Couldn't his vision wait till he had finished reading Angel's auto-biography first?

"What is this?" Mister Connors asked, looking at the scratched words on the wall. Lindsey would never doubt this being as a demon ever again as the vision before him mutated and grew, distorted and twisted beyond recognition. "Angelus!" It snarled!

"Angelus has come to hell and we missed him? Where is he?" Becker began to mutate too. It was clear to Lindsey that neither being liked Angelus for whatever reason they had yet to tell him. He warmed even more to these ancient beings.

"He's alive. He came here while alive, or as alive as the undead get at any rate. He was sent back, no doubt too close to living for the demons in this place. It was Angelus that killed me!" Lindsey turned from demon to demon, almost pleading for their belief.

"How could that be?" Connors asked. "How could such a vile demon be given such charity? And sent here as yet undead, that's a cruelty worthy of Angelus himself! I would have said there was no being as so cruel as he that would do such a thing."

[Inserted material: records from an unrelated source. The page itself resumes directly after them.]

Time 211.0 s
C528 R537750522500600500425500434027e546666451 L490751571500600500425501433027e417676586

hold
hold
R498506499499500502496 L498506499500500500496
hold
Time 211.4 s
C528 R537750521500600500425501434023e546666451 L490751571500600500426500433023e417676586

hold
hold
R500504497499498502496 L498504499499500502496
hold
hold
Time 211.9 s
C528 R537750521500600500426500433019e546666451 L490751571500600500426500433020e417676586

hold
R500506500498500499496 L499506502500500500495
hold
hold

"See, I kinda scanned along a bit a while back. He was sent here, physically, by his then lover, and with his soul back in place..." Lindsey ran his little light along the carved words. Looking for the relevant passage. "See, here it is!"

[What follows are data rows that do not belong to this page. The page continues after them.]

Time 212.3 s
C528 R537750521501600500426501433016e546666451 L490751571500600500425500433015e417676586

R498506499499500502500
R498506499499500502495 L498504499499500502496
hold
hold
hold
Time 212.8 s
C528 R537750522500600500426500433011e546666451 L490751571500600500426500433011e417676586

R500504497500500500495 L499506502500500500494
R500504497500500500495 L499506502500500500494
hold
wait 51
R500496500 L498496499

"Hmm." Was all that Mister Connors would say on the subject.

"Bring your light to the start, child. I want to take Angelus' words with us. We can read them later and decide which words we believe. Those of the so called ensouled demon known as Angel, or those of our dear William." It was Mister Becker that made that so polite request. Yet, Lindsey recognised a request that was a demand when he heard one. Oddly enough, usually from a demon!

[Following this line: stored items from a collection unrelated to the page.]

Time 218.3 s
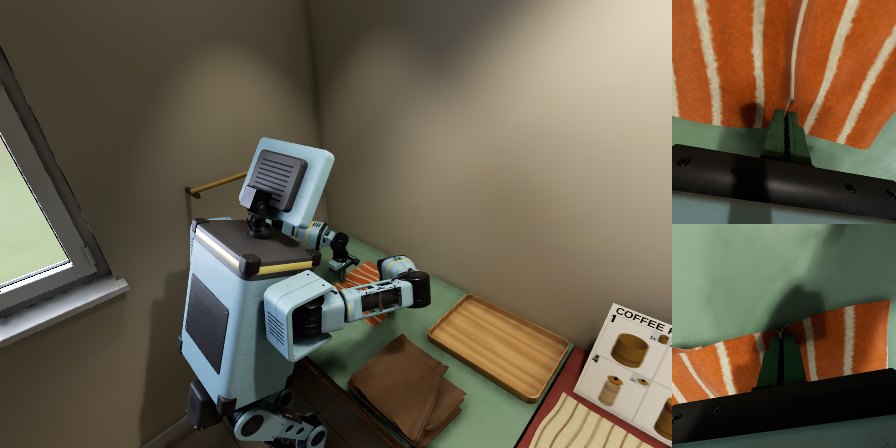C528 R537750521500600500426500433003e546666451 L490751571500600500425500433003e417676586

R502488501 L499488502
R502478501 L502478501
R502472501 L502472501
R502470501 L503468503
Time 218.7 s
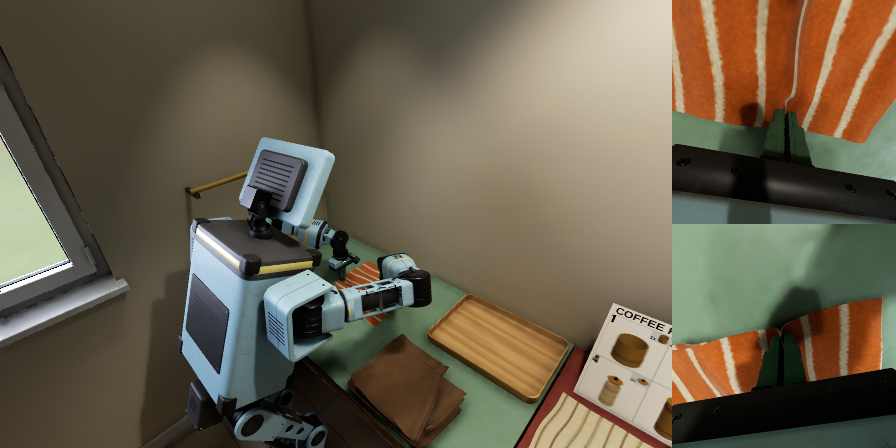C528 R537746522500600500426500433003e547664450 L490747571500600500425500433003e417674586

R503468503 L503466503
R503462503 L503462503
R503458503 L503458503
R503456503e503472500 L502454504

"Your William is his William isn't it? Your William is Spike, William the Bloody?" Lindsey finally gathered his wits and began making the synthesists connections he had been hired by Wolfram and Hart to make for them. His greatest talent, making something out of apparent nothingness.

"In deed he is. You are a clever man, Mister MacDonald." He noted the younger soul's reaction to the mention of his surname. "I told you, we know all those who work for our dear friends. And that includes you. Our dear William did become the vampire known as Spike. Why do you ask? You disapprove of vampires?"

"No, not really, it's just that I think maybe something's happened to William, to Spike. Something powerful and strong enough to succeed where we were failing. We, they, Wolfram and Hart rather, were trying to drive Angel insane, trying to make Angelus come to the fore. To break him and leave him only able to function under our control. Only I think something happened that we didn't, couldn't allow for. Then he came and killed me. His sire, Darla, was hiding in my place, and I thought he wanted her for himself, but she too died, right after me. She brought me this little light and admitted she didn't know anymore than I as to why Angelus did as he did." Lindsey paced the wall, trailing the light for his visiting demons to scan the words.

As they read them the words faded and vanished from the wall. Lindsey kept walking and talking, trying not to think about the vanishing tale of woe.

"See, Angel got his soul forced back on him for the first time back in 1898. He was filled with such guilt for his actions as a vampire. His greatest regret is in this section. Well, greatest that I've read so far. He fell in love. Angelus, not Angel. He fell in love with an innocent young man and got all possessive and jealous, and finally he killed him. The man he had fallen in love with was a mortal and in a jealous rage he killed him, and turned him, and abandoned him. There's a lot of references to his hearing that Spike did this and Spike did that. All with this sense of pride, or possibly love. And loosing Spike is the only thing that I now think would destroy both Angel and Angelus. We picked the wrong damn target!" And in his utter despair at having died for the wrong cause, he laughed. He laughed rather than cry before these, his most senior of senior partners. "I died for entirely the wrong fucking cause!" And he laughed some more.

Unlike those demons left behind, these two elder beings just held the younger soul as it laughed itself out.